Raid 5 is great until you run out of storage space, adding extra can mean that you need to migrate all of your data to another storage medium before you can recreate a larger raid set. Also there is the constant worry of losing more than one drive, and consequently all of your data. With a 12 drive array this is not as unlikely as you would think. Smaller arrays are not the answer as you lose more drives to parity, and you may not wish to have your data split across drives/folders, for example I have folder called TV shows which is over 2TB and would not wish to split into TV Shows A-M and M-Z. so for me the solution was WHS with it's drive extender software, where data is not striped across drives, but stored in standard ntfs folders that can be read on an external pc should there be problems with multiple drive failures.

I would consider splitting the tasks up into a WHS box and a seperate media PC, or look at the thermaltake case that provides for a standard atx board and micro atx in the same case.
 
I had a media pc based on a Intel 975 with dual 12 way sata pci-x hardware raid 5 cards, with 12 x 500Gb hdds and 6 x 750 Gb hdds based on Vista Ultimate, it had a Nvidia dual analogue tuner to support Sky and stream it to media extenders etc. To tell the truth it was not the best solution, and have now replaced it with a smaller HP dual core xeon (sub £200) server running WHS for the storage, and an Asus 690G based SFF for the media side of things.

Raid 5 is great until you run out of storage space, adding extra can mean that you need to migrate all of your data to another storage medium before you can recreate a larger raid set. Also there is the constant worry of losing more than one drive, and consequently all of your data. With a 12 drive array this is not as unlikely as you would think.

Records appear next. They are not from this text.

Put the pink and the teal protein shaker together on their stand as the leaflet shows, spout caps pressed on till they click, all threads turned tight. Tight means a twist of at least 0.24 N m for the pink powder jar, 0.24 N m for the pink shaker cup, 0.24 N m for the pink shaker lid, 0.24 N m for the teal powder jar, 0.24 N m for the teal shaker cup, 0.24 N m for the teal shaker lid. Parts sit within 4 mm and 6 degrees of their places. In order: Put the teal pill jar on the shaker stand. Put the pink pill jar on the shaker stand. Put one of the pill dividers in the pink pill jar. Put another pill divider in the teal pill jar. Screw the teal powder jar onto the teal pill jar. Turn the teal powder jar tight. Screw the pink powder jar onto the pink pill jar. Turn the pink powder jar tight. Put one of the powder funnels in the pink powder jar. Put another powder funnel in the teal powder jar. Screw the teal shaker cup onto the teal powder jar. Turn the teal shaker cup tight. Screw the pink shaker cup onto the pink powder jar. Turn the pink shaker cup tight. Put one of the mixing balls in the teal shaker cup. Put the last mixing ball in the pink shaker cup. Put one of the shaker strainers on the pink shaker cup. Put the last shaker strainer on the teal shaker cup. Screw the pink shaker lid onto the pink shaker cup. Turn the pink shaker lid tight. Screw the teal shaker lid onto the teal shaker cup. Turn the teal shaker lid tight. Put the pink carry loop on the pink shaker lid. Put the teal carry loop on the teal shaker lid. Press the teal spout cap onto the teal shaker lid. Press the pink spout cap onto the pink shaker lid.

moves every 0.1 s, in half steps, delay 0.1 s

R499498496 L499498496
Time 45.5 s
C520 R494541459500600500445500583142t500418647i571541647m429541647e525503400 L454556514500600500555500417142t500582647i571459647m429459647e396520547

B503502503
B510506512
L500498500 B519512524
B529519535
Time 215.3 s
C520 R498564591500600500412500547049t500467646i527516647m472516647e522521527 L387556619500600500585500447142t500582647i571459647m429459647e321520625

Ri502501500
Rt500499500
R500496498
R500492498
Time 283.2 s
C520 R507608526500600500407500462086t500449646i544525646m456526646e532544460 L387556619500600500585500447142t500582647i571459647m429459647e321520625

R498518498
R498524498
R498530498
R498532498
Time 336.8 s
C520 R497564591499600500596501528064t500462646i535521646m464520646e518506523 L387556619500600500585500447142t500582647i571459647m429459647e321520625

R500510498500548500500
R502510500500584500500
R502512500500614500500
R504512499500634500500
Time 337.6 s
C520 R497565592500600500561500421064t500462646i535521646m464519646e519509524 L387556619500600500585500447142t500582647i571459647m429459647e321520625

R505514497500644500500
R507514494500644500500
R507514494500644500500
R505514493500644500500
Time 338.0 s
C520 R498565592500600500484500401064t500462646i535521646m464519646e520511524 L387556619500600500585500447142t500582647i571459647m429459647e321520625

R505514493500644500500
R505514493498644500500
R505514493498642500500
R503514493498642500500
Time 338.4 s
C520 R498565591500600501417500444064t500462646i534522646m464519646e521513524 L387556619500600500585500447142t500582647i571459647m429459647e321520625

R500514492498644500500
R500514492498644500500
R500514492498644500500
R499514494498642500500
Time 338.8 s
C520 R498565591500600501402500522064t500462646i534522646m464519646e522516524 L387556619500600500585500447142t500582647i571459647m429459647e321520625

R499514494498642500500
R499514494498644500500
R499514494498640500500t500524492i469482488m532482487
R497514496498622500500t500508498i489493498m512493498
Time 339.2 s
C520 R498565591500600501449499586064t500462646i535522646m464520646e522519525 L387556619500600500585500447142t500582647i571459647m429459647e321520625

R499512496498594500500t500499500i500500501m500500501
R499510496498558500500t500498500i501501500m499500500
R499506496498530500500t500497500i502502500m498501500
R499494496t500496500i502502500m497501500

Smaller arrays are not the answer as you lose more drives to parity, and you may not wish to have your data split across drives/folders, for example I have folder called TV shows which is over 2TB and would not wish to split into TV Shows A-M and M-Z. so for me the solution was WHS with it's drive extender software, where data is not striped across drives, but stored in standard ntfs folders that can be read on an external pc should there be problems with multiple drive failures.

I would consider splitting the tasks up into a WHS box and a seperate media PC, or look at the thermaltake case that provides for a standard atx board and micro atx in the same case.

Fist off, that is a huge amount of storage you have there, I yes I understand probability, 12 drive raid 5 is asking for trouble, I'm only looking at doing 4 drives max.

also thought you could migrate raid levels, I believe nvidia/Intel raid supports this.

as for the using the Thermaltake VE1000SWA Mozart, it would be ok if I was making a home cinema, but I'm not, i want this to fit under my TV and not look silly, don't think i would get girlfriend approval on that one!
 
also thought you could migrate raid levels, I believe nvidia/Intel raid supports this.

Yes, you can do this, my understanding is that would be moving from Raid 0 to Raid 5, which would work for what you are suggesting, moving from 2 hdds to 3 or 4. I would not trust the process to leave my data intact however, and would recommend that you spend the extra upfront and begin with a raid 5 set or four drives for storage, plus a small drive for the OS. The intel chipsets so far have been pretty good at letting you migrate from one ich to the next, which again is useful for upgrading later on. I was talking about expanding the storage size of a raid 5 array, which again is supposedly possible on some of the high end cards, though again, when you consider what they are actually doing, moving from say 3 drives plus parity to 4 or 5 drives plus parity that is a complete rewrite of all data on all drives. I just know that the electic would go off for just long enough to exhaust the UPS and that would be that. Might sound a little pressimistic......

I see your point about the case, what was your reasoning for not using vista directly to serve your files, as well as host your media application?